The CNN at work there is similar to the one NVIDIA uses. But there are problems with over-fitting and under-fitting of data. You ask how hard is the problem? For example NVIDIA took 7,776,000 million pictures mapped to steering, throttle and brake data that were Collated.
Here's how the all most 8 million pictures were humanly Collated. For example they only took picture of the car driving as perfect as possible in lane and removed every picture other picture like pulling out the driveway, entering and exiting lane is excluded. The reason car can drive is because its seen millions of collated pictures of it driving inside a lane.
"To train a CNN to do lane following we only select data where the driver was staying in a lane and discard the rest."
But that's not enough, the images have to be even more correlated unless the car will be over fitted to drive straight in curves/corners. So more discarding Collation happens.
"To remove a bias towards driving straight the training data includes a higher proportion of frames that represent road curves."

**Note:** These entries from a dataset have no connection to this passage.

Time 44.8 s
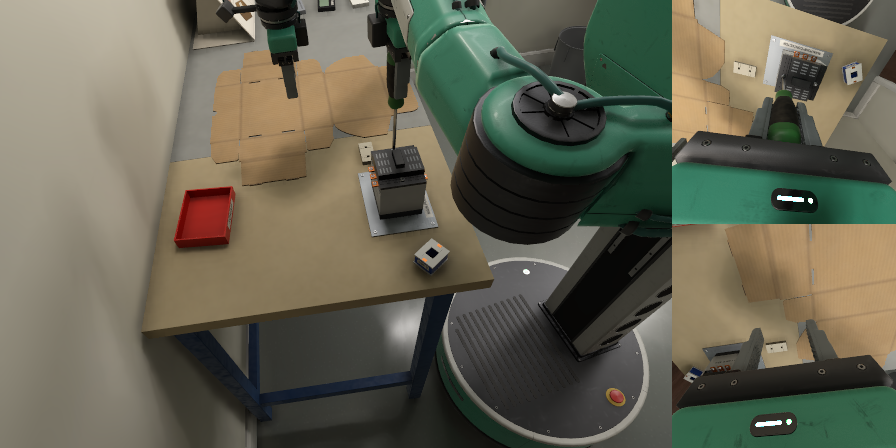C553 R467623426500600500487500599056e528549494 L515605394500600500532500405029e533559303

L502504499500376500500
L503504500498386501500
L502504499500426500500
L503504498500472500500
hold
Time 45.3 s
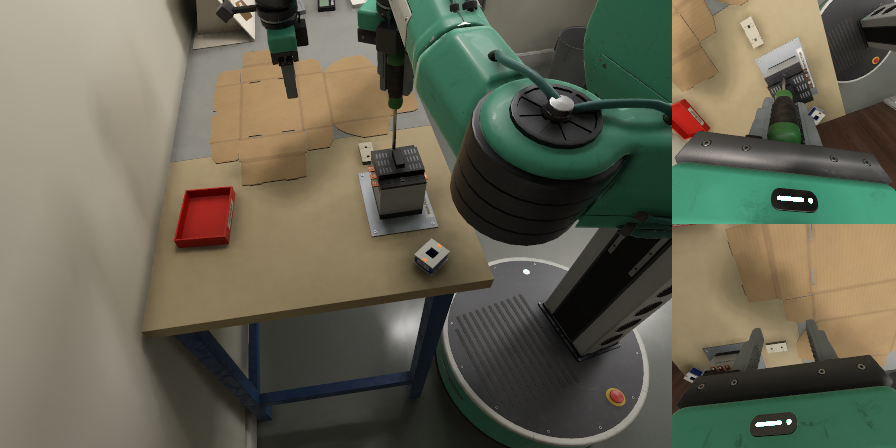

But even with just that, if the car were to steer too much to the right and got off lane it would crash because it wouldn't know how to recover. So we do more Collated.
"After selecting the final set of frames we augment the data by adding artificial shifts and rotations to teach the network how to recover from a poor position or orientation."
This is all just to create a Level 2 capable car. So the idea you just beam up Terabytes of data per day up to Tesla HQ and you have FSD is laughable. This is why as Nvidia say "When self-driving cars go into production, many different AI neural networks, as well as more traditional technologies, will operate the vehicle. Besides PilotNet, which controls steering, cars will have networks trained and focused on specific tasks like pedestrian detection, lane detection, sign reading, collision avoidance and many more."
(obviously i'm a software engineer with experience in machine learning and computer vision)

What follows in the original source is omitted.